Chronic Obstructive Pulmonary Disease (COPD) is a common, preventable and treatable disease that is characterized by persistent respiratory symptoms and airflow limitation that is due to airway and/or alveolar abnormalities usually caused by significant exposure to noxious particles or gases and influenced by host factors including abnormal lung development. Significant comorbidities may have an impact on morbidity and mortality. There may be significant lung pathology (e.g., emphysema) in the absence of airflow limitation that needs further evaluation

WHAT CAUSES COPD?

Worldwide, the most encountered risk factor for COPD is tobacco smoking. Nonsmokers may also develop COPD. COPD is the result of a complex interplay of long-term cumulative exposure to noxious gases and particles, combined with a variety of host factors including genetics, airway hyper-responsiveness and poor lung growth during childhood.
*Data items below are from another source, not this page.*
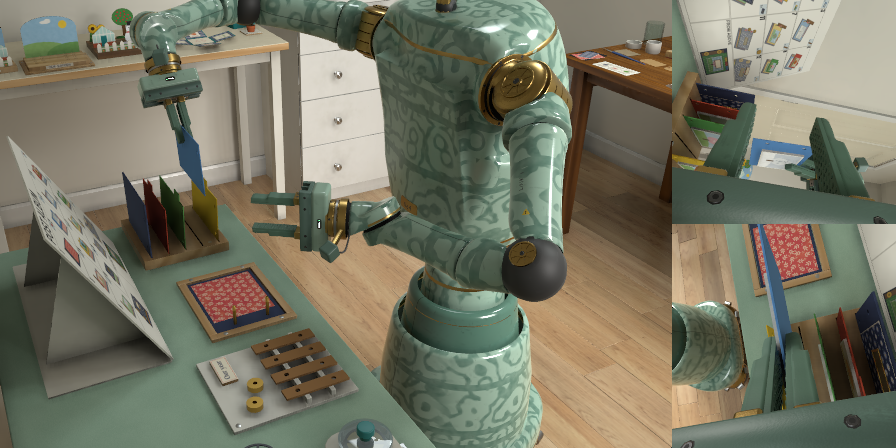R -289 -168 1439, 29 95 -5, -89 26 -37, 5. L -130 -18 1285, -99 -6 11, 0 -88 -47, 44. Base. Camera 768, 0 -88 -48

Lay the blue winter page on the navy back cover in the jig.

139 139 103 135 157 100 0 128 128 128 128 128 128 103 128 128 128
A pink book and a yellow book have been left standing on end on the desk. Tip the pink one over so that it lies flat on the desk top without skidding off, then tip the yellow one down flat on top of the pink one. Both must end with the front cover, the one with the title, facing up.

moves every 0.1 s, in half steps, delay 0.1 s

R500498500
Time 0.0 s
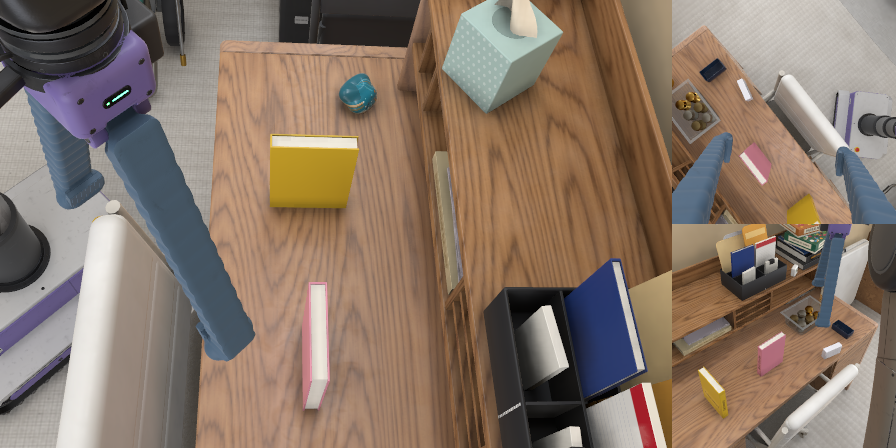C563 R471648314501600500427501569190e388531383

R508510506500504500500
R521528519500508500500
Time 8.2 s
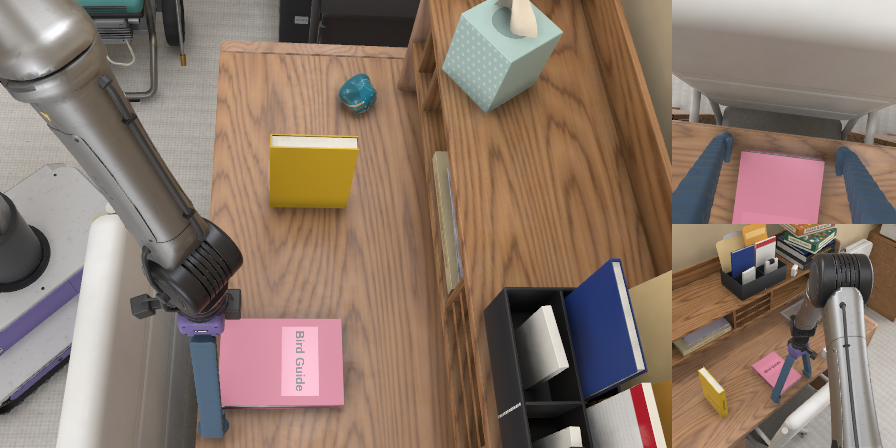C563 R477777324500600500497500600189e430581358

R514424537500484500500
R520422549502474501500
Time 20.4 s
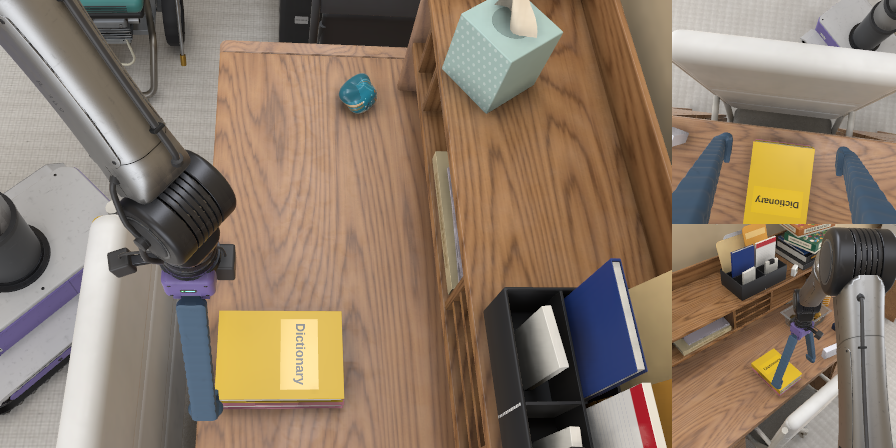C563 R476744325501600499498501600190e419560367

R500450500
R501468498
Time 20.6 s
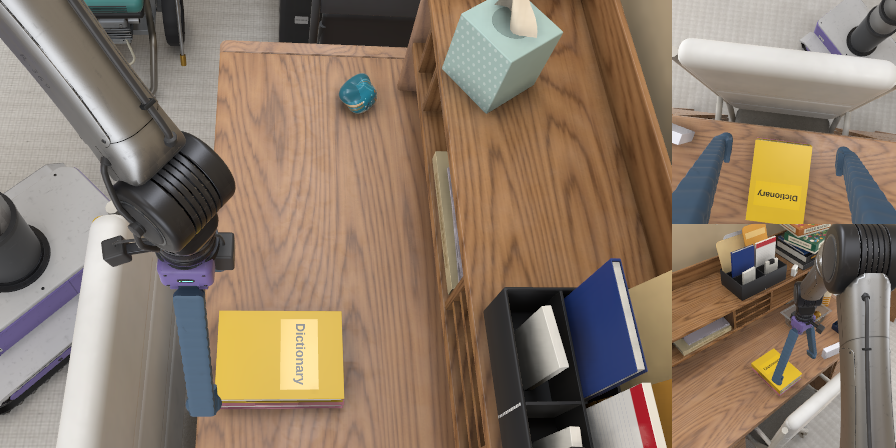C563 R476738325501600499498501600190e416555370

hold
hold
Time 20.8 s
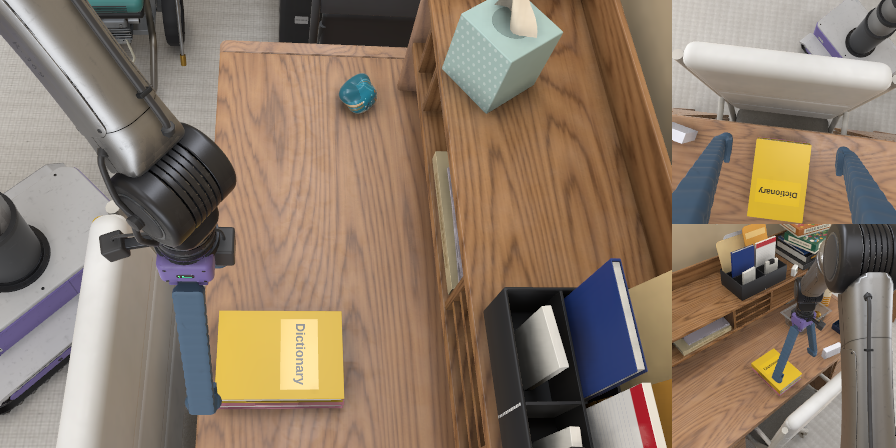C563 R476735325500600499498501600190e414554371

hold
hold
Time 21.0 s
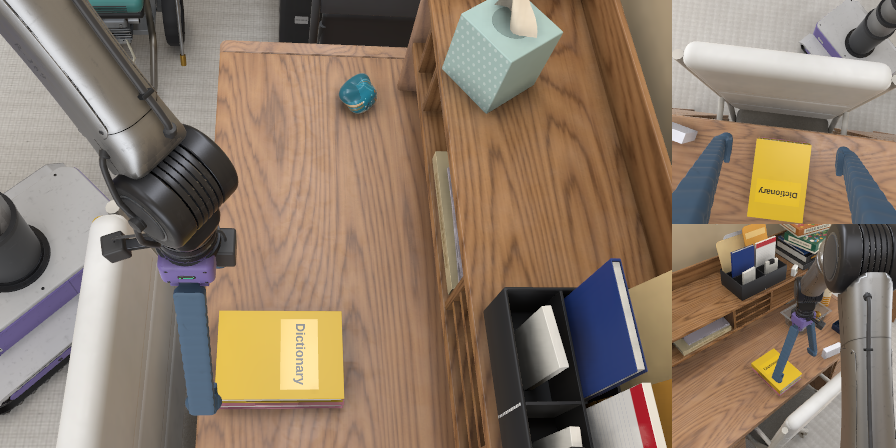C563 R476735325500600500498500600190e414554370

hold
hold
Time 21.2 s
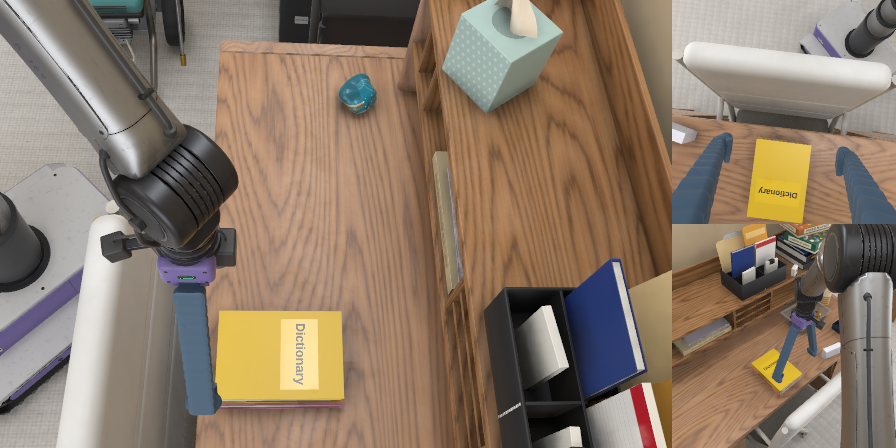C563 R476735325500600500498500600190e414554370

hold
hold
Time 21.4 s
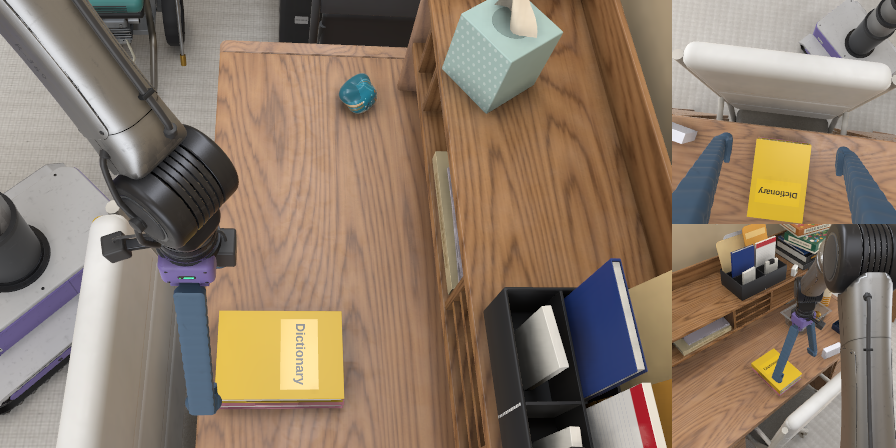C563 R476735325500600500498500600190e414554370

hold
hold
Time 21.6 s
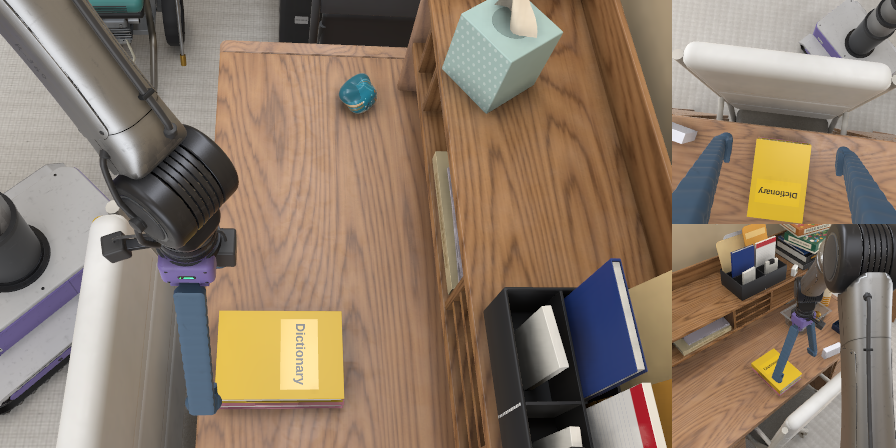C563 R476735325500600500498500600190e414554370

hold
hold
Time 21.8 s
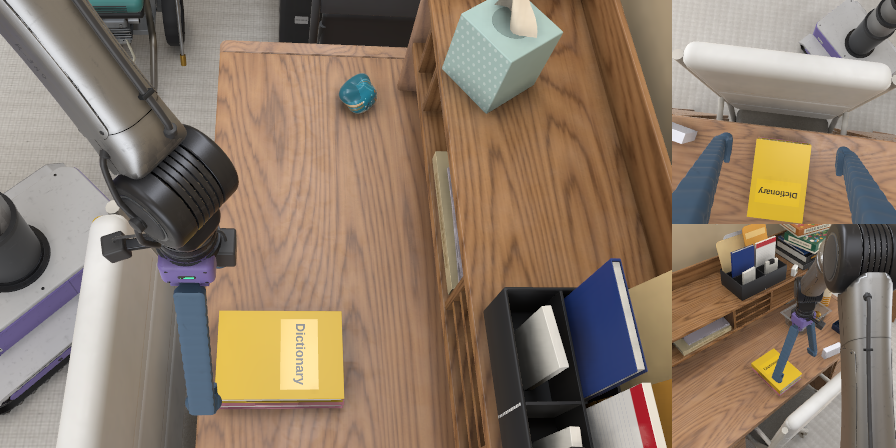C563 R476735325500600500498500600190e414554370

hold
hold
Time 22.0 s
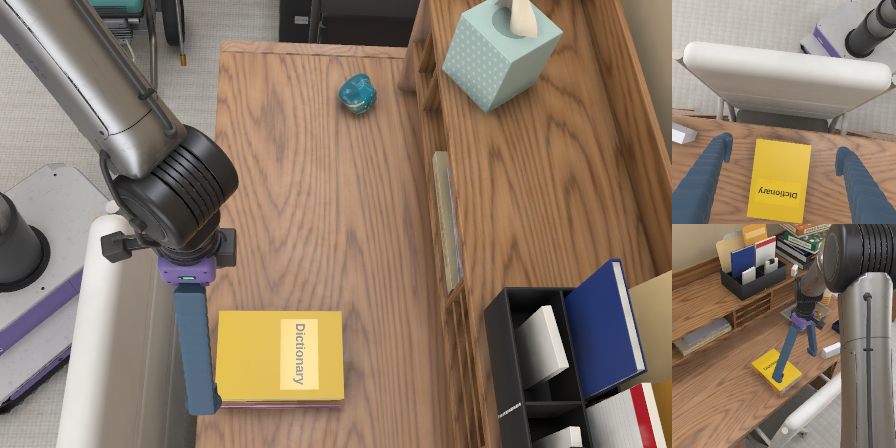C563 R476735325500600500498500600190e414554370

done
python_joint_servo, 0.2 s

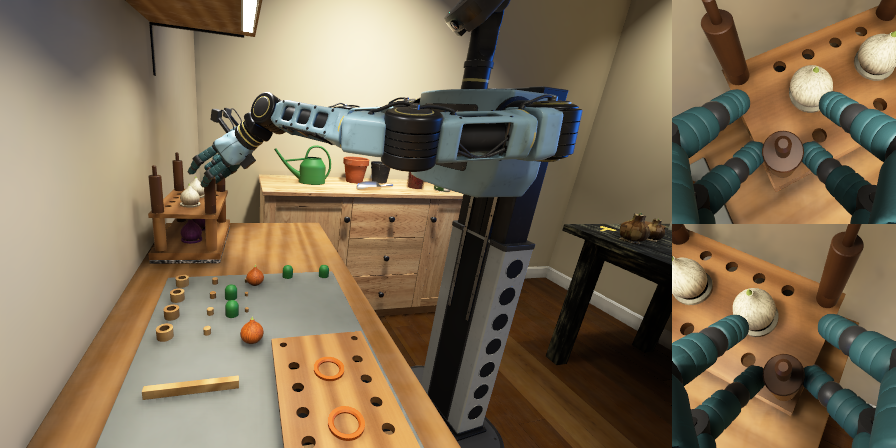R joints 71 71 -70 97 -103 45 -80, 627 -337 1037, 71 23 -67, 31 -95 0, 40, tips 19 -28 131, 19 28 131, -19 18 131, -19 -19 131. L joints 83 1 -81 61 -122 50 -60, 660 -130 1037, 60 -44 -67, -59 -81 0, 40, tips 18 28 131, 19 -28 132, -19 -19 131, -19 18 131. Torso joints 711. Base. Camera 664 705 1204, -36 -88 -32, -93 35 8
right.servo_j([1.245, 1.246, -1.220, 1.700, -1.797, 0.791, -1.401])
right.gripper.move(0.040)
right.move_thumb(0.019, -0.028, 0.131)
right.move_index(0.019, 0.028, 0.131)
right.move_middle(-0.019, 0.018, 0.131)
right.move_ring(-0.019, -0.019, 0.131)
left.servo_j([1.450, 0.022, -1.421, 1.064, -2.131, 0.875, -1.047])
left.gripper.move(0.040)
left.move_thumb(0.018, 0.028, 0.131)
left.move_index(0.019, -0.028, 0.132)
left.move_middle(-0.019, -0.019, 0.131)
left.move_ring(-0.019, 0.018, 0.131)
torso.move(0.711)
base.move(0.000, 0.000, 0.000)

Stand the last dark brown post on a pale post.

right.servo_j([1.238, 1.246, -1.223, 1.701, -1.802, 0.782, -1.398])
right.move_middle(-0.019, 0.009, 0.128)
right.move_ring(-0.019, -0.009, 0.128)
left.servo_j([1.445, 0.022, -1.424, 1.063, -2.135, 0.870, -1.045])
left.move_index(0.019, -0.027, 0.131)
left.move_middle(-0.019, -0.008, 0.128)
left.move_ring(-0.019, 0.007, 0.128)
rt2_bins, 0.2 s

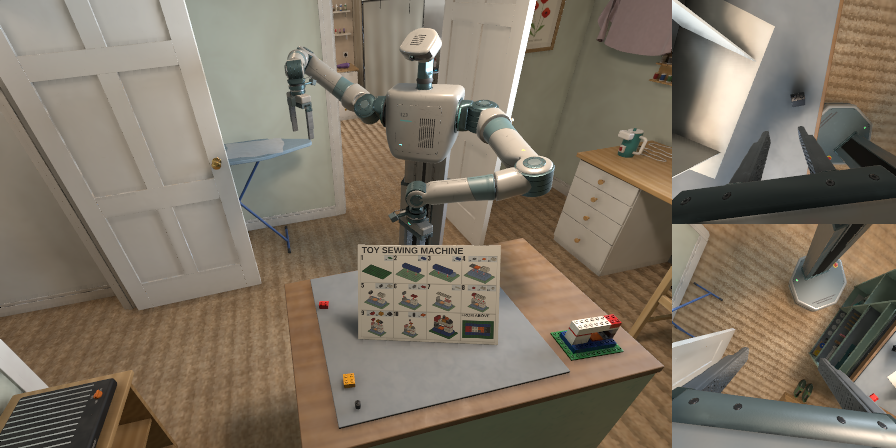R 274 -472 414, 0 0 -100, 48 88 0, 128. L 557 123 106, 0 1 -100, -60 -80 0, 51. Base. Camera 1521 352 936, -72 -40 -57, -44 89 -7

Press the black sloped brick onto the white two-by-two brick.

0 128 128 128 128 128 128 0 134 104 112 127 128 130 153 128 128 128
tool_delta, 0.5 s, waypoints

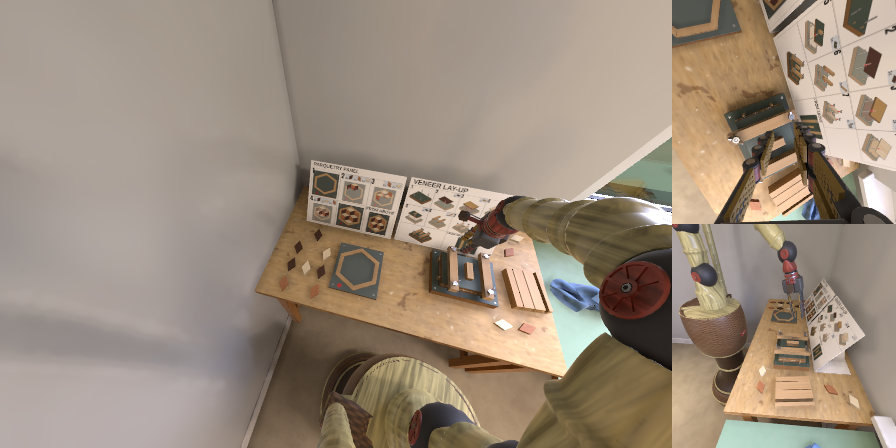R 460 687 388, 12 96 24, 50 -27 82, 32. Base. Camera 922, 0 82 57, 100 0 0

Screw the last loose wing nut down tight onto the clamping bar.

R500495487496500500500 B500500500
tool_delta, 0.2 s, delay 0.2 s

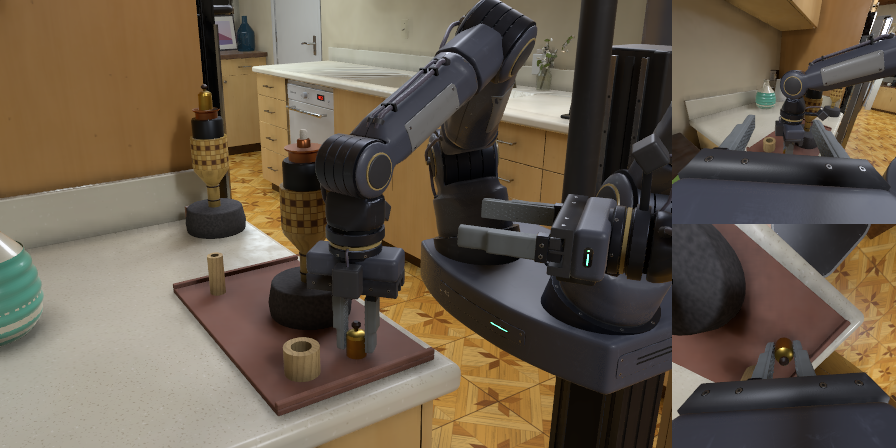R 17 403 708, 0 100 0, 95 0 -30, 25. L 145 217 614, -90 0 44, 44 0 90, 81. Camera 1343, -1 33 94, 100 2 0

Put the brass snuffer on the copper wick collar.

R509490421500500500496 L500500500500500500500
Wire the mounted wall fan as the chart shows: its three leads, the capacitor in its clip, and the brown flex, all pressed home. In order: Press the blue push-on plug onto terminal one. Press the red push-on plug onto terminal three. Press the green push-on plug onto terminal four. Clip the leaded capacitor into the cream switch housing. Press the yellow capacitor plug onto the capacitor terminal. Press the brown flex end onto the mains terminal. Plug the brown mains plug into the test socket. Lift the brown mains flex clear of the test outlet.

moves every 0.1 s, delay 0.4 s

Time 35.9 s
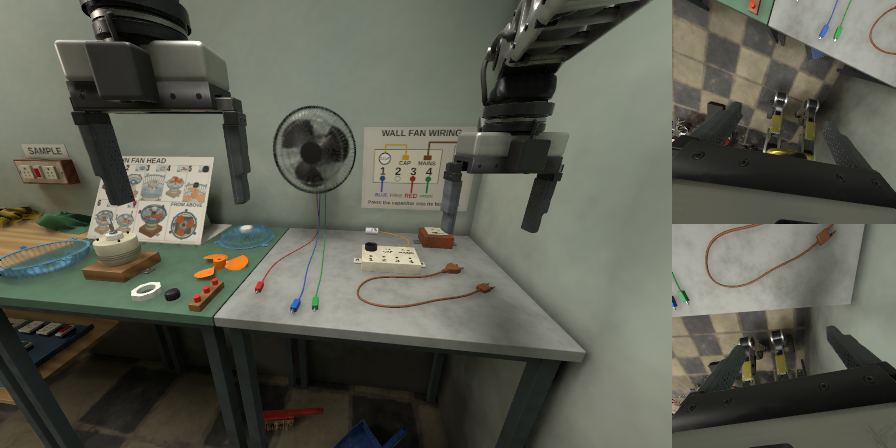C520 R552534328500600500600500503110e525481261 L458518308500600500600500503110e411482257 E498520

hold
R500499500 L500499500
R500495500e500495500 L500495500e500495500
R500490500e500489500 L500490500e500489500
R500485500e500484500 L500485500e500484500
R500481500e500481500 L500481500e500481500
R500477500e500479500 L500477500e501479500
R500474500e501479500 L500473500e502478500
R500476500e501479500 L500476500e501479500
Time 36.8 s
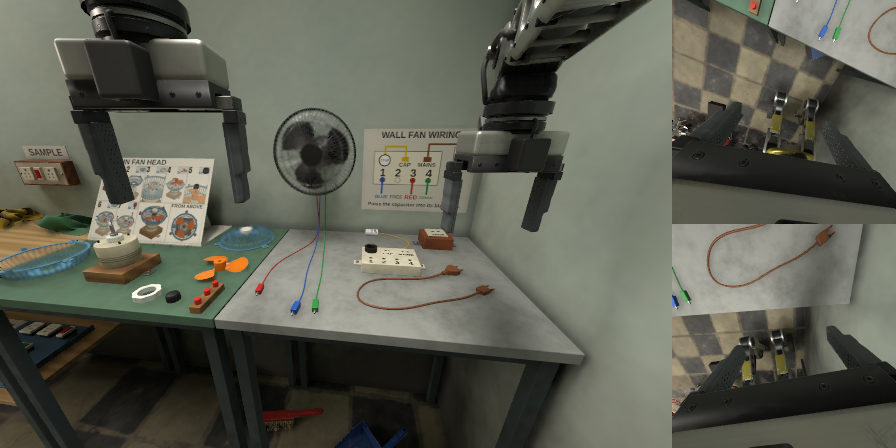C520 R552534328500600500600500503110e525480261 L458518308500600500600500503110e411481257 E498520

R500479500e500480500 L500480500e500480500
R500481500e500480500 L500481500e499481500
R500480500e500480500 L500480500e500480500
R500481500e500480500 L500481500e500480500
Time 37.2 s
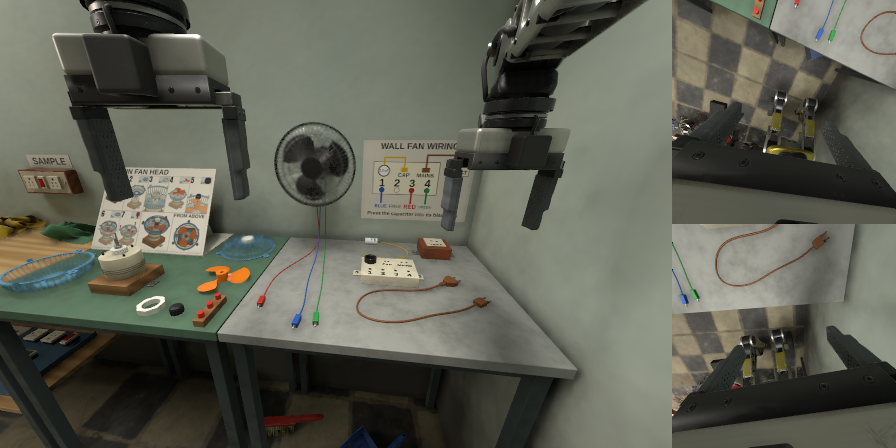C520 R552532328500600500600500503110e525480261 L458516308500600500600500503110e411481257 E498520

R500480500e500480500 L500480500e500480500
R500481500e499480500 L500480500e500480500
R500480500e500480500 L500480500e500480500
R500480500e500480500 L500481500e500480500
The risk of developing COPD is related to the following factors:

Tobacco smoke – cigarette smokers have a higher prevalence of respiratory symptoms and lung function abnormalities, a greater annual rate of decline in FEV1, and a greater COPD mortality rate than nonsmokers.6Other types of tobacco (e.g., pipe, cigar, water pipe) and marijuana are also risk factors for OPD, as well as environmental tobacco smoke (ETS).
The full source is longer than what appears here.